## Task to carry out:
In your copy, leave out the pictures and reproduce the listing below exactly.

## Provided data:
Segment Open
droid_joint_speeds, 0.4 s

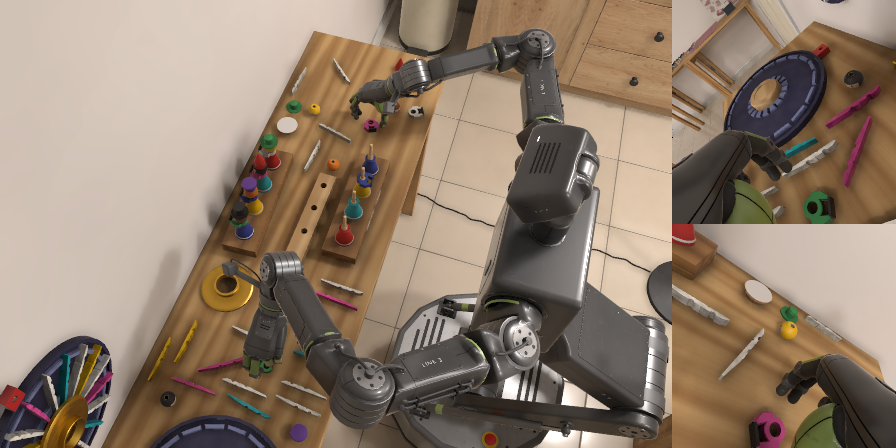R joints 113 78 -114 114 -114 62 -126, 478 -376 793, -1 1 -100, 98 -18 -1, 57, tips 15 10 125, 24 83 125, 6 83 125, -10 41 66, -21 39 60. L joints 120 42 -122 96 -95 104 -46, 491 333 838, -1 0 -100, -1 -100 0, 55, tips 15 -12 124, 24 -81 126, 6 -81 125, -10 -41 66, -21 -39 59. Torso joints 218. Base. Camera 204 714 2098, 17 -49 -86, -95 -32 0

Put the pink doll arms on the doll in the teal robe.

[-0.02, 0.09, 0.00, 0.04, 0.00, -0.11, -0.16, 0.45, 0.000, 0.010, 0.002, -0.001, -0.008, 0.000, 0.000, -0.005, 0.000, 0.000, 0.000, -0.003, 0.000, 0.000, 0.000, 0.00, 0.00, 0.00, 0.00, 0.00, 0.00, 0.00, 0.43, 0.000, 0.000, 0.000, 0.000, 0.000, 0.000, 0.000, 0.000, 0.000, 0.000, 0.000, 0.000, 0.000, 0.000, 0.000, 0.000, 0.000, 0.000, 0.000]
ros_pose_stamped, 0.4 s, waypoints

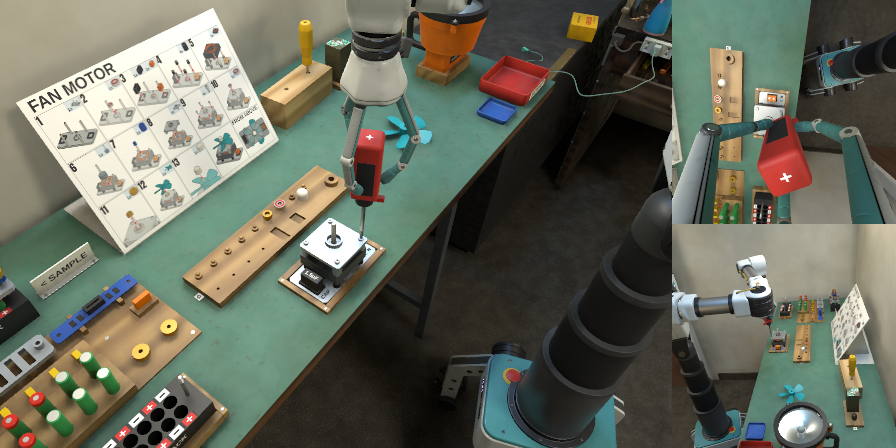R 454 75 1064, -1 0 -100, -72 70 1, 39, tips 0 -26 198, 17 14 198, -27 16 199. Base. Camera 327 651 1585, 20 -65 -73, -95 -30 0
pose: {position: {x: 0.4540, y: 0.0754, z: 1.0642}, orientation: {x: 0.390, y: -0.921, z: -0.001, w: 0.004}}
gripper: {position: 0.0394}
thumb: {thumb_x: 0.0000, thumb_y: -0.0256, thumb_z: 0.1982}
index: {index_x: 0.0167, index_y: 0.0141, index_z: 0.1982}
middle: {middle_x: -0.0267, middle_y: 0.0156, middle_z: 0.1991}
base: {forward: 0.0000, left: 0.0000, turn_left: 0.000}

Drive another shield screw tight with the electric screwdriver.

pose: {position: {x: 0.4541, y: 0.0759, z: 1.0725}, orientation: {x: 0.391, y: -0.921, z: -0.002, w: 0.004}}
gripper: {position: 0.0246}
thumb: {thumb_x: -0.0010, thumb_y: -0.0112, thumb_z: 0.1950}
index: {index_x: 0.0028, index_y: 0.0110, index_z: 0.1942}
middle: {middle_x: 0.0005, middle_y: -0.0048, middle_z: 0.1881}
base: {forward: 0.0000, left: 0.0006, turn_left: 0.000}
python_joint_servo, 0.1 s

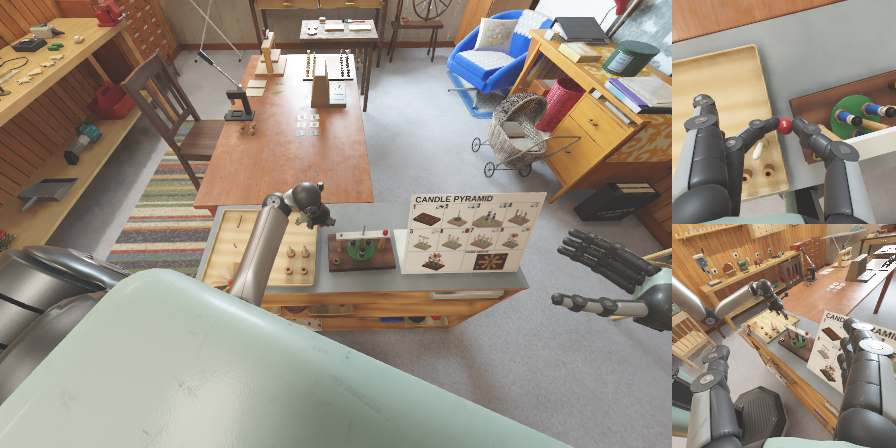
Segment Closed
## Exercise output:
droid_joint_speeds, 0.4 s

R joints 113 78 -114 114 -114 62 -126, 478 -376 793, -1 1 -100, 98 -18 -1, 57, tips 15 10 125, 24 83 125, 6 83 125, -10 41 66, -21 39 60. L joints 120 42 -122 96 -95 104 -46, 491 333 838, -1 0 -100, -1 -100 0, 55, tips 15 -12 124, 24 -81 126, 6 -81 125, -10 -41 66, -21 -39 59. Torso joints 218. Base. Camera 204 714 2098, 17 -49 -86, -95 -32 0

Put the pink doll arms on the doll in the teal robe.

[-0.02, 0.09, 0.00, 0.04, 0.00, -0.11, -0.16, 0.45, 0.000, 0.010, 0.002, -0.001, -0.008, 0.000, 0.000, -0.005, 0.000, 0.000, 0.000, -0.003, 0.000, 0.000, 0.000, 0.00, 0.00, 0.00, 0.00, 0.00, 0.00, 0.00, 0.43, 0.000, 0.000, 0.000, 0.000, 0.000, 0.000, 0.000, 0.000, 0.000, 0.000, 0.000, 0.000, 0.000, 0.000, 0.000, 0.000, 0.000, 0.000, 0.000]
ros_pose_stamped, 0.4 s, waypoints

R 454 75 1064, -1 0 -100, -72 70 1, 39, tips 0 -26 198, 17 14 198, -27 16 199. Base. Camera 327 651 1585, 20 -65 -73, -95 -30 0
pose: {position: {x: 0.4540, y: 0.0754, z: 1.0642}, orientation: {x: 0.390, y: -0.921, z: -0.001, w: 0.004}}
gripper: {position: 0.0394}
thumb: {thumb_x: 0.0000, thumb_y: -0.0256, thumb_z: 0.1982}
index: {index_x: 0.0167, index_y: 0.0141, index_z: 0.1982}
middle: {middle_x: -0.0267, middle_y: 0.0156, middle_z: 0.1991}
base: {forward: 0.0000, left: 0.0000, turn_left: 0.000}

Drive another shield screw tight with the electric screwdriver.

pose: {position: {x: 0.4541, y: 0.0759, z: 1.0725}, orientation: {x: 0.391, y: -0.921, z: -0.002, w: 0.004}}
gripper: {position: 0.0246}
thumb: {thumb_x: -0.0010, thumb_y: -0.0112, thumb_z: 0.1950}
index: {index_x: 0.0028, index_y: 0.0110, index_z: 0.1942}
middle: {middle_x: 0.0005, middle_y: -0.0048, middle_z: 0.1881}
base: {forward: 0.0000, left: 0.0006, turn_left: 0.000}
python_joint_servo, 0.1 s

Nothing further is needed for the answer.